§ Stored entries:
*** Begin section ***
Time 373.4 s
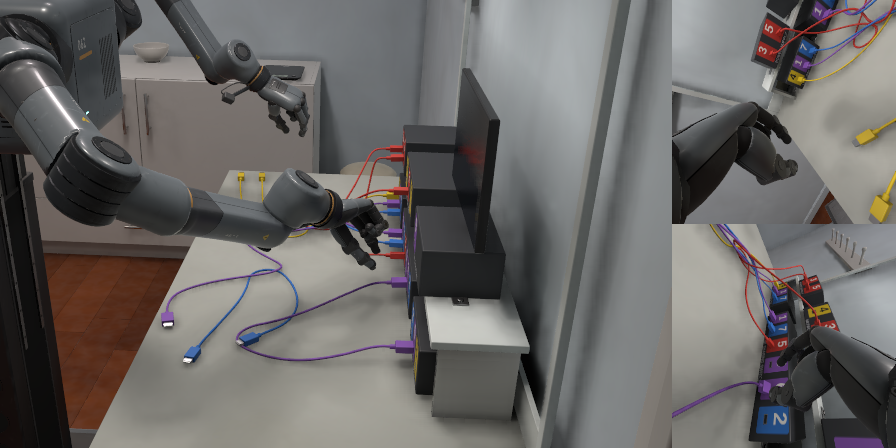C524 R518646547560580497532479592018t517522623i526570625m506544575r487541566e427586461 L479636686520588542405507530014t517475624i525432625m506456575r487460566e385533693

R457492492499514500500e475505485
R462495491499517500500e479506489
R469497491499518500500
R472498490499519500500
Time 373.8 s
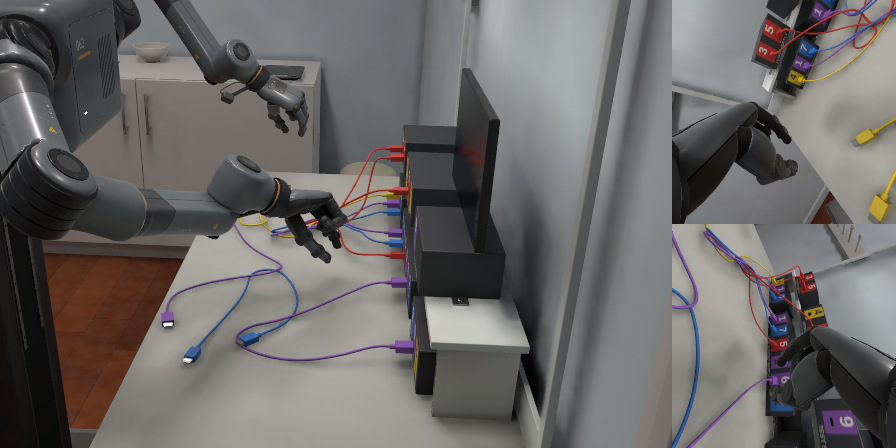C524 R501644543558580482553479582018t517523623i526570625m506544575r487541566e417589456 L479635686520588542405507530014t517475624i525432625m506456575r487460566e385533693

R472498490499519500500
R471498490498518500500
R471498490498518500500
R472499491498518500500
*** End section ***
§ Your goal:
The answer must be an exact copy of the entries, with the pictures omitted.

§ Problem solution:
Time 373.4 s
C524 R518646547560580497532479592018t517522623i526570625m506544575r487541566e427586461 L479636686520588542405507530014t517475624i525432625m506456575r487460566e385533693

R457492492499514500500e475505485
R462495491499517500500e479506489
R469497491499518500500
R472498490499519500500
Time 373.8 s
C524 R501644543558580482553479582018t517523623i526570625m506544575r487541566e417589456 L479635686520588542405507530014t517475624i525432625m506456575r487460566e385533693

R472498490499519500500
R471498490498518500500
R471498490498518500500
R472499491498518500500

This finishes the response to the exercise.